Which is to say, create another raft of jobs for the managing types who will serve in the European exploitation of Iraq, as opposed to the US’ interest, time, and commitment to put Iraqi resources at work in Iraq’s benefit.

The pieties all sound nice until you read their proposal for engagement.

Noting that the US doesn’t need EU troops, but EU civilians to come just in time for stabilization to pay off, one of the contributors to this academic-journal style of articles gathered together to be called a report, one writer lays out the United States’ basic objectives for Iraq.
It is important to be clear about the US’ vital interests and options in Iraq, which will have echoes and repercussions in Europe. An expert group spanning the full range of the American political spectrum convened at the US Institute of Peace over the past year and defined US vital interests as follows:
1. Prevent Iraq from becoming a haven or platform for international terrorists.
2. Restore US credibility, prestige, and capacity to act worldwide.
3. Improve regional stability.
4. Limit and redirect Iranian influence.
5. Maintain an independent Iraq as a single state.
Aside from the fact that they are harldy able to accomplish any of this within Europe in the former Yugoslavia after more than a decade of occupation, the European objectives are also made quite clear.

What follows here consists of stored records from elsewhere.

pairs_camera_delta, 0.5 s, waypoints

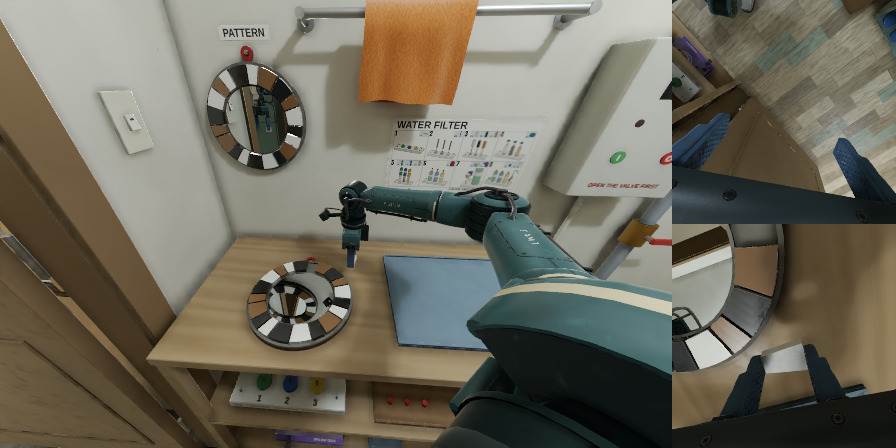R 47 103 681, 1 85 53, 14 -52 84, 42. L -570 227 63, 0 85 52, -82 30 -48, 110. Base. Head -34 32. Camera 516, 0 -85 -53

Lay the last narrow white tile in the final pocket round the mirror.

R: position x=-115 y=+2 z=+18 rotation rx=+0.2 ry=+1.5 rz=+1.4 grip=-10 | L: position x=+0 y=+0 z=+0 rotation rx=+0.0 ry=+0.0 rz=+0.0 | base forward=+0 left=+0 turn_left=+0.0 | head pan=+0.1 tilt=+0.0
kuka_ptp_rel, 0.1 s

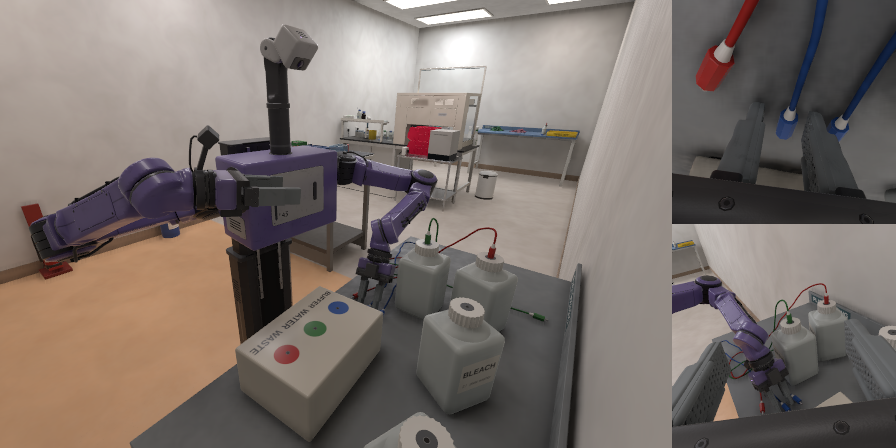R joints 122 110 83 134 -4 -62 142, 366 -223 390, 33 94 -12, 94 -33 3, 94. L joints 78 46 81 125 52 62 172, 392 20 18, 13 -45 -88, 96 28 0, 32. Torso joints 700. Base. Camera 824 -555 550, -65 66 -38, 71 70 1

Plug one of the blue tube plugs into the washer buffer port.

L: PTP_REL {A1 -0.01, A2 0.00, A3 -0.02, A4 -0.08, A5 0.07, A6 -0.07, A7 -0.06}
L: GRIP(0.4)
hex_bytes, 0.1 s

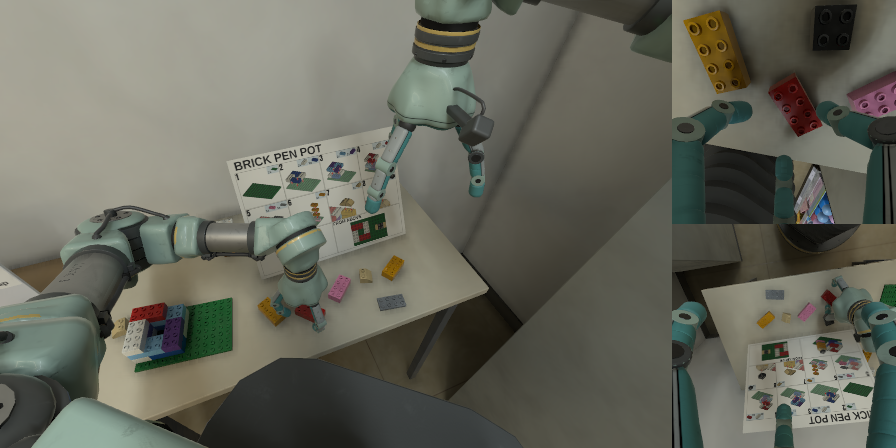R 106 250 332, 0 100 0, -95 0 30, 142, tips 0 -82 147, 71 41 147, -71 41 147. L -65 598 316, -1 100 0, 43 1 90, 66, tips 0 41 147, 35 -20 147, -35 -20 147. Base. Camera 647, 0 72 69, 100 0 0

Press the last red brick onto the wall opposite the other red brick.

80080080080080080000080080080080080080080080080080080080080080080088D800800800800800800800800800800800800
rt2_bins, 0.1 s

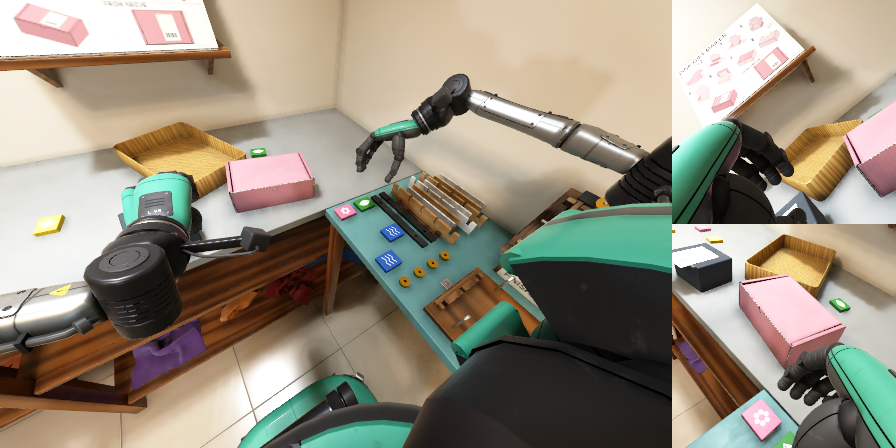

Behold the (American) blood for (European) oil “humanitarian policy position” found on page 37:
There is plenty of gas in Iraq that Europe can make use of. According to Syrian oil expert Mustapha al-Sayyed, this reserve “Can easily provide Europe with gas for the upcoming 10 years.” The European gas network, he said, is linked to the Turkish one,
which in turn will be connected to the Syrian one, “in no more than 6 months.” Once the Syrian gas network is in full operation with the Turkish and European one, he said, this will be a tremendous source of additional power to Europe. The Iraqi gas reserve is estimated at more than 112 trillion cubic feet, larger than that of both Algeria and Egypt combined. In the Akkas field, for example, near the border with Syria, there is an estimated seven trillion cubic feet, representing up to 6% of Iraq’s full reserves.
This reserve would relieve Europe from its reliance on Russia, which currently provides nearly 40% of the continent’s need, said Sayyed, who is closely involved with the Akkas gas fields. “Akkas is expected to produce up to 50 million cubic feet/day by 2011, when the Americans leave Iraq, and given a mutual will between both the European Union and Iraq, this could increase to more than nine-fold, after the Americans leave Iraq.”
Goodbye pluralism, here comes Total, Siemens, Nestlé, and the rest of the usual stuff they tell themselves for inspiration.
Invest in young people, those who are struggling to get a better education, or escape the misery of their difficulties in Iraq. Scholarships should be provided for promising Iraqi students to study at European schools, visit Europe to learn more about European culture, and then return to their countries, to “spread the influence.”
Then they can drive for them under the influence. ‘Tis their way: maximum profit for minimum gain, all wrapped up with a bow and a card called “See? Now we care!” Amazingly, they want to be loved for merely thinking this battle plan of theirs’ isn’t as crass as it seems, even going so far as to call it elsewhere in the screed a “moral obligation”.
Make the best of the current desire in Iraq to provide alternatives to the American option when it comes to industrial development, commerce, real estate, oil and gas.
Same as it ever was.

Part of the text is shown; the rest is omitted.